Re: [RFC PATCH v3 00/15] pkeys-based page table hardening

From: Kees Cook
Date: Thu Feb 06 2025 - 17:41:36 EST


On Mon, Feb 03, 2025 at 10:18:24AM +0000, Kevin Brodsky wrote:
> This is a proposal to leverage protection keys (pkeys) to harden
> critical kernel data, by making it mostly read-only. The series includes
> a simple framework called "kpkeys" to manipulate pkeys for in-kernel use,
> as well as a page table hardening feature based on that framework
> (kpkeys_hardened_pgtables). Both are implemented on arm64 as a proof of
> concept, but they are designed to be compatible with any architecture
> implementing pkeys.

Does QEMU support POE? The only mention I could find is here:
https://mail.gnu.org/archive/html/qemu-arm/2024-03/msg00486.html
where the answer is, "no and it looks difficult". :P

> # Threat model
>
> The proposed scheme aims at mitigating data-only attacks (e.g.
> use-after-free/cross-cache attacks).
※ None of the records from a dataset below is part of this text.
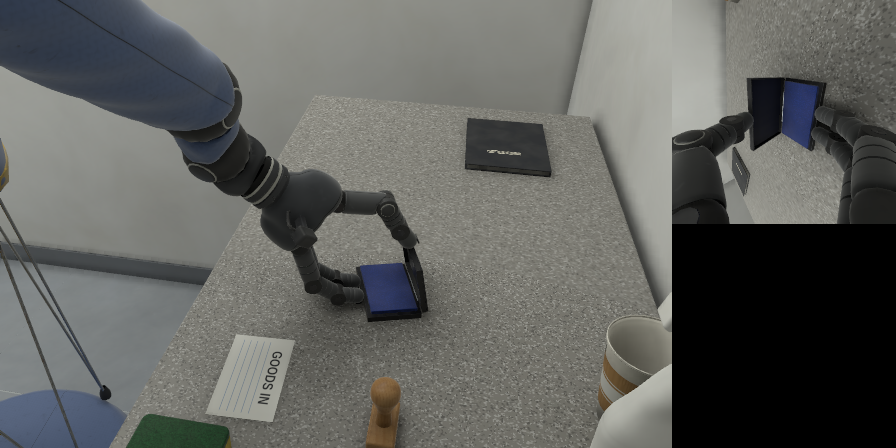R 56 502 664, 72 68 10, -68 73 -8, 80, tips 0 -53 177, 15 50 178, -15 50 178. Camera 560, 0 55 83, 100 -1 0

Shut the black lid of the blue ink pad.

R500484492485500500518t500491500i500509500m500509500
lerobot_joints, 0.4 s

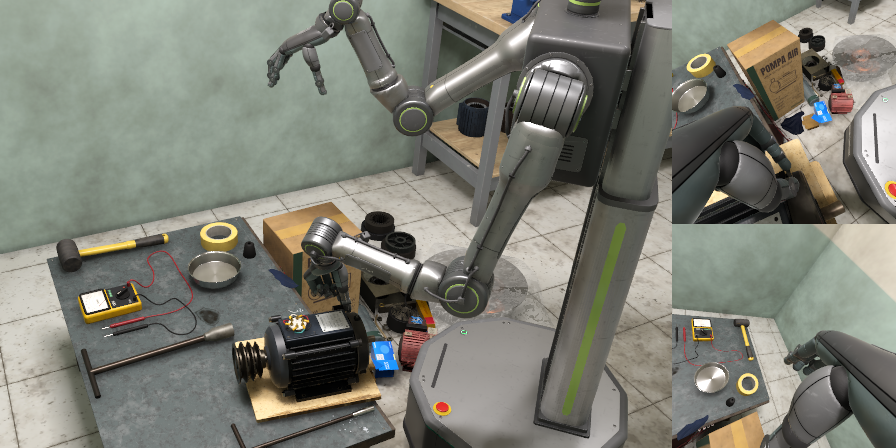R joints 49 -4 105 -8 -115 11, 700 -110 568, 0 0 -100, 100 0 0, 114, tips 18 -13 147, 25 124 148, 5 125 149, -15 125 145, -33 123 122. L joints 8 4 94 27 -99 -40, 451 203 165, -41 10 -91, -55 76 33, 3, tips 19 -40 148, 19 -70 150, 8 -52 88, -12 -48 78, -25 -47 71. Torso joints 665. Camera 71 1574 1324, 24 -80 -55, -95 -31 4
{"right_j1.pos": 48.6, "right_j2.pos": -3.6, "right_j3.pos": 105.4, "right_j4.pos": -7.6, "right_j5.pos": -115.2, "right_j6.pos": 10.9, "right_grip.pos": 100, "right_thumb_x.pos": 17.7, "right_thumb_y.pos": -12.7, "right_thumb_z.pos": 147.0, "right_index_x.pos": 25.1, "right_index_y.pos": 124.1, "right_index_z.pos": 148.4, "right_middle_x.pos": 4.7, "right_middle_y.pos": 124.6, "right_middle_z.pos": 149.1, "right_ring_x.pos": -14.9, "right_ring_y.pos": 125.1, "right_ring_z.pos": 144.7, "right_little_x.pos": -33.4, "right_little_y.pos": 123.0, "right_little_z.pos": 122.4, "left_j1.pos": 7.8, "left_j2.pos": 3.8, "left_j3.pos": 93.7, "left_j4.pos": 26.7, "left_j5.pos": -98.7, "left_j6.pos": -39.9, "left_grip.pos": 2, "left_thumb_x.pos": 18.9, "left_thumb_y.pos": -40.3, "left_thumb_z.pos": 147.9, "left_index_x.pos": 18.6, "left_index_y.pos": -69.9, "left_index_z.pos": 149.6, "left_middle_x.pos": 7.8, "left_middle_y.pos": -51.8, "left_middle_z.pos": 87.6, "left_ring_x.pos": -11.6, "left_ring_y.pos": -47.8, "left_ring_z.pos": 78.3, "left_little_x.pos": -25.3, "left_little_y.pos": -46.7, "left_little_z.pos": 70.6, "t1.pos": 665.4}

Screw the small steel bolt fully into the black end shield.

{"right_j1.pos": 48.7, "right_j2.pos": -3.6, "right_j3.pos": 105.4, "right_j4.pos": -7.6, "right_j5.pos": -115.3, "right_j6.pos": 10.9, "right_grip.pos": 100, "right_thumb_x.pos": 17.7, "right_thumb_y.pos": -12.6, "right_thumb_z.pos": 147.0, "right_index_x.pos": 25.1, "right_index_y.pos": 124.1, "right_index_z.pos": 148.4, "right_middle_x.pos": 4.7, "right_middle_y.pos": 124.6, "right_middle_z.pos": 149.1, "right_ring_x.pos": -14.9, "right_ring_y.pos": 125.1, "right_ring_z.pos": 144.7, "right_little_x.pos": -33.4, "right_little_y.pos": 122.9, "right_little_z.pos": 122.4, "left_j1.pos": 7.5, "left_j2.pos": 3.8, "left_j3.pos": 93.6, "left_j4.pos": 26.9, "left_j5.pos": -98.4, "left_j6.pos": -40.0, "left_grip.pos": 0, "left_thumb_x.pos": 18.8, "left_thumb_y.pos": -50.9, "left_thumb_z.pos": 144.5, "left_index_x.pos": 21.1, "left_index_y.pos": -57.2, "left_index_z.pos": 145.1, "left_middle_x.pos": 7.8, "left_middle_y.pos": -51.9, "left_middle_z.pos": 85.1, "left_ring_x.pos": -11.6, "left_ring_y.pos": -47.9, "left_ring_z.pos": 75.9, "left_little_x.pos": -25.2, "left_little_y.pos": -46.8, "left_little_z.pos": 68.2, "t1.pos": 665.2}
In other words, it is assumed that
> control flow is not corrupted, and that the attacker does not achieve
> arbitrary code execution. Nothing prevents the pkey register from being
> set to its most permissive state - the assumption is that the register
> is only modified on legitimate code paths.
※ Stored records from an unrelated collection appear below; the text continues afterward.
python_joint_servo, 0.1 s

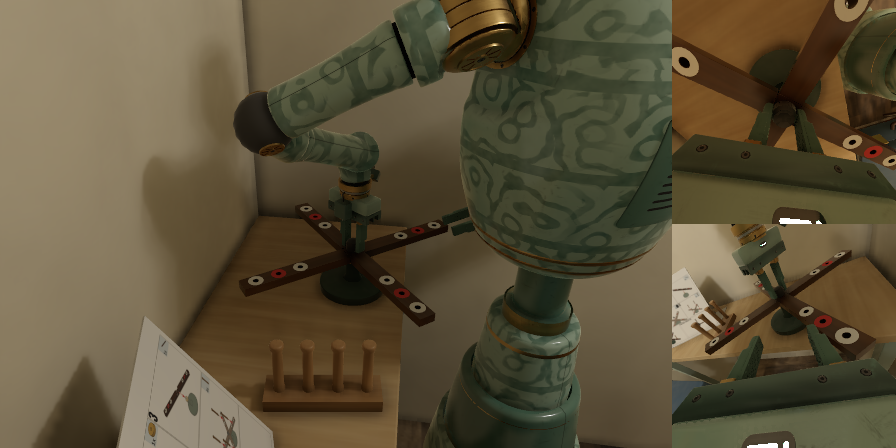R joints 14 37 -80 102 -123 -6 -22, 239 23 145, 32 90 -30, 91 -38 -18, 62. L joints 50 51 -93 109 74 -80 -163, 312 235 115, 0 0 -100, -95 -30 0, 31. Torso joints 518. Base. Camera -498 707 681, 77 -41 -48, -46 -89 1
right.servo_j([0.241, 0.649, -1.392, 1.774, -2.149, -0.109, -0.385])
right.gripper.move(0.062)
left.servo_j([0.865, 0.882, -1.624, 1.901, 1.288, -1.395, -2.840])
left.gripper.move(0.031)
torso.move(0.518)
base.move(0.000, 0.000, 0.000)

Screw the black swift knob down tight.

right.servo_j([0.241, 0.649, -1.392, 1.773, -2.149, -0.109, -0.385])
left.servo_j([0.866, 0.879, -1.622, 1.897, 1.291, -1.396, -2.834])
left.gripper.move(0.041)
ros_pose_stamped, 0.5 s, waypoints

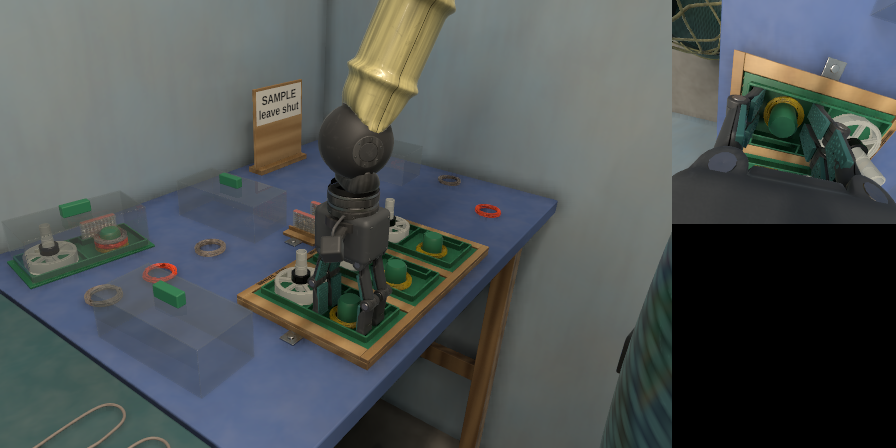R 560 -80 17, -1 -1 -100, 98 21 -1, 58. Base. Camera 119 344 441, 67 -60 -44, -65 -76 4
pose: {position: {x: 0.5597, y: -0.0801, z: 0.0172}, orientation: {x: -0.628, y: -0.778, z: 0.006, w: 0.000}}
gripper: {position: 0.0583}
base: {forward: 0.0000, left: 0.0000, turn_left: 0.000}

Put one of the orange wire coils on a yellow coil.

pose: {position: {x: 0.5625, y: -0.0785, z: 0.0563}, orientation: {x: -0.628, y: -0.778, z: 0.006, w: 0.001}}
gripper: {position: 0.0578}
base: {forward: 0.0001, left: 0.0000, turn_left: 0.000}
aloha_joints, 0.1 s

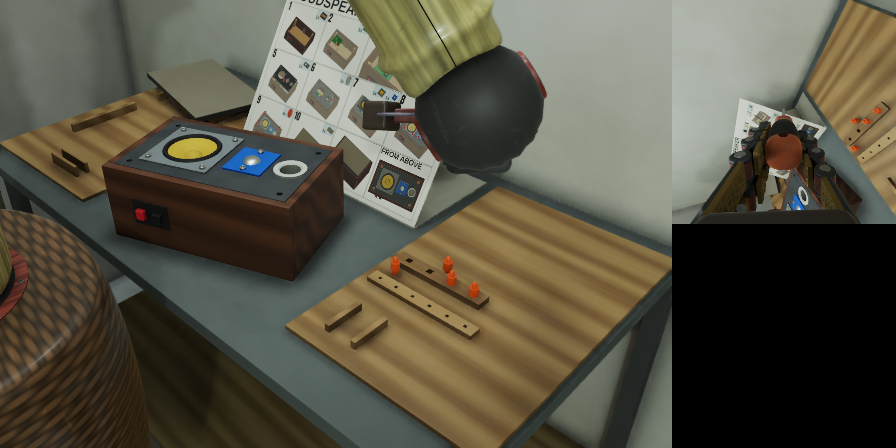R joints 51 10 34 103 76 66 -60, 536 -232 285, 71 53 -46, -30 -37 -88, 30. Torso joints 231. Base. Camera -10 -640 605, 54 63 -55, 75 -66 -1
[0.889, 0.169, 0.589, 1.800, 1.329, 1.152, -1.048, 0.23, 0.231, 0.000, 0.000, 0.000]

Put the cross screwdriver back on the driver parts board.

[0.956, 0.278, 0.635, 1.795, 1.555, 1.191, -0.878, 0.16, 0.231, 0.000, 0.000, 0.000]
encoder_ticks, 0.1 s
Do you have any tests that could be added to drivers/misc/lkdtm that
explicitly exercise the protection? That is where many hardware security
features get tested. (i.e. a successful test will generally trigger a
BUG_ON or similar.)

> The arm64 implementation should be considered a proof of concept only.
> The enablement of POE for in-kernel use is incomplete; in particular
> POR_EL1 (pkey register) should be reset on exception entry and restored
> on exception return.

As in, make sure the loaded pkey isn't leaked into an exception handler?

> # Open questions
>
> A few aspects in this RFC that are debatable and/or worth discussing:
>
> - There is currently no restriction on how kpkeys levels map to pkeys
> permissions. A typical approach is to allocate one pkey per level and
> make it writable at that level only. As the number of levels
> increases, we may however run out of pkeys, especially on arm64 (just
> 8 pkeys with POE). Depending on the use-cases, it may be acceptable to
> use the same pkey for the data associated to multiple levels.
>
> Another potential concern is that a given piece of code may require
> write access to multiple privileged pkeys. This could be addressed by
> introducing a notion of hierarchy in trust levels, where Tn is able to
> write to memory owned by Tm if n >= m, for instance.
>
> - kpkeys_set_level() and kpkeys_restore_pkey_reg() are not symmetric:
> the former takes a kpkeys level and returns a pkey register value, to
> be consumed by the latter. It would be more intuitive to manipulate
> kpkeys levels only. However this assumes that there is a 1:1 mapping
> between kpkeys levels and pkey register values, while in principle
> the mapping is 1:n (certain pkeys may be used outside the kpkeys
> framework).

Is the "levels" nature of this related to how POE behaves? It sounds
like there can only be 1 pkey active at a time (a role), rather than
each pkey representing access to a specific set of pages (a key in a
keyring), where many pkeys could be active at the same time. Am I
understanding that correctly?

> Any comment or feedback will be highly appreciated, be it on the
> high-level approach or implementation choices!

As hinted earlier with my QEMU question... what's the best way I can I
test this myself? :)

Thanks for working on this! Data-only attacks have been on the rise for
a while now, and I'm excited to see some viable mitigations appearing.
Yay!

-Kees

--
Kees Cook